You need to find first the equation of the tangent line to to the given curve and then you may evaluate x intercept of the tangent line.

You should remember the equation that gives the tangent line to the curve at a point such that:

`y - f(x_0) = f'(x_0)(x - x_0)`

Hence, you need to find the derivative of the given function at the point `(0,f(0)),`  using the product rule, such that:

`f'(x) = (e^x)'(4cos x-5sin x) + e^x(4cos x-5sin x)'`

`f'(x) = e^x(4cos x-5sin x) + e^x(-4sin x - 5cos x)`

Factoring out `e^x`  yields:

`f'(x) = e^x(4 cos x - 5 sin x - 4 sin x - 5 cos x)`

`f'(x) = e^x(-cos x - 9 sin x)`

You may evaluate `f'(0)`  such that:

`f'(0) = e^0(-cos 0 - 9sin 0) => f'(0) = -1`

You need to write the equation of the tangent line at the point `(0,f(0)) `  such that:

`y - f(0) = f'(0)(x - 0)`

You need to evaluate f(0) such that:

`f(0) = (e^0)(4cos 0-5sin 0) => f(0) = -4`

Hence, substituting the found values in equation of tangent line yields:

`y + 4 = -1*x => y = -x - 4`

Since you know now the equation of tangent line, you may evaluate x intercept considering `y=0`  such that:

`0 = -x - 4 => x = -4`

Hence, evaluating the x intercept of the tangent line to the given curve yields `x = -4` .

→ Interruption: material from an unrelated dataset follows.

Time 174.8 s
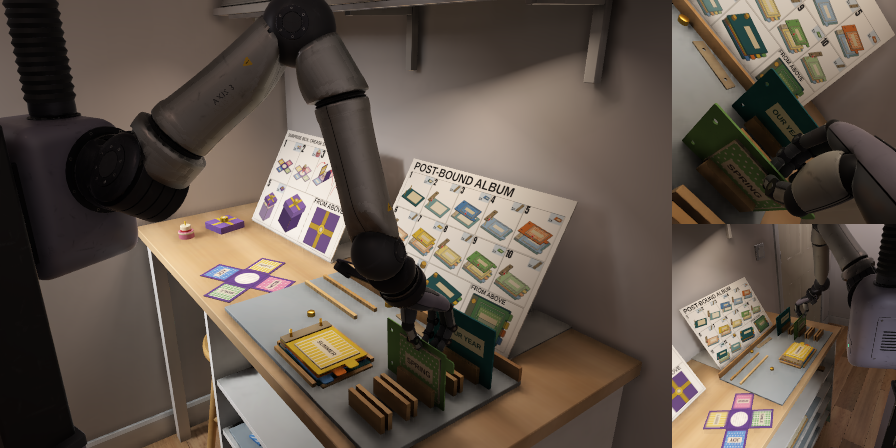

quantatanu | Student, Undergraduate | (Level 1) Valedictorian

Posted on

Given

## f(x)=e^x(4cosx-5sinx)

=> f(0) = e^0

= 0

So slope of the tangent line at (0,1) will be,

m = f'(x=0)

To find out f'(x) I proceed as follows:

f(x) = e^[x(4 Cos(x) - 5 Sin(x)]

=> ln[ f(x)] = x * [4 Cos(x) - 5 Sin(x) ]

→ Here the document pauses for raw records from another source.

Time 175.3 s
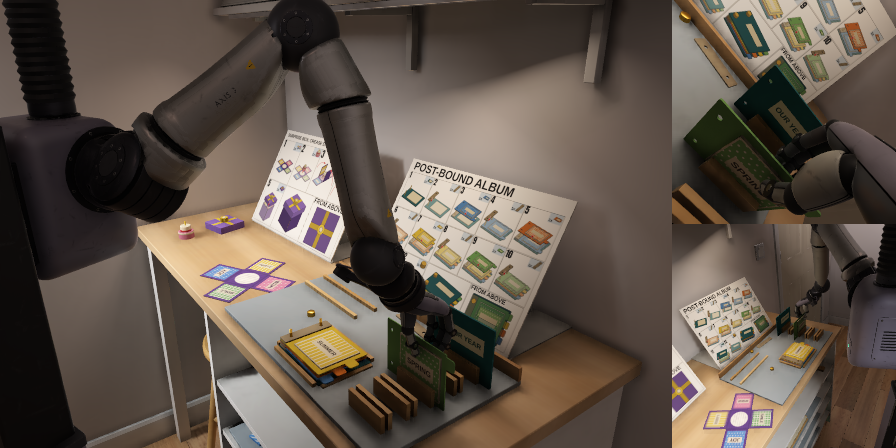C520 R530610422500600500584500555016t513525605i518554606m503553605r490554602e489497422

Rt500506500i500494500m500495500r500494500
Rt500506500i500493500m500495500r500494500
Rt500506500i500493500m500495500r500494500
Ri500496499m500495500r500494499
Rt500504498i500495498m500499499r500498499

= > (d/dx) ln[ f(x)]  = (d/dx) {x * [4 Cos(x) - 5 Sin(x) ]}

=> [1/f(x)] f'(x) = [4 Cos(x) - 5 Sin(x) ]

+ x* (- 4 Sin(x) - 5 Cos(x) )

=> f'(x) = f(x) * { [4 Cos(x) - 5 Sin(x) ]

+ x* (- 4 Sin(x) - 5 Cos(x) ) }

at x = 0, f(x) = 1

So

f'(0) = 1 * { [4 Cos(0) - 5 Sin(0) ]
+ 0* (- 4 Sin(0) - 5 Cos(0) ) }

= 4

Hence slope of the tanget at (0,f(0)) is m = 4

So the equation of the line is:

y = 4 * x + C

as the tanget touches the graph at x = 0 and f(0) = y = 1  so

1 = 4*0 + C

=> c = 1

So the equation of the tangent line is:

y = 4*x + 1

X intercept is the x-value where y becomes 0

So the x-intercept is:

0 = 4*x + 1

=> x = - 1/4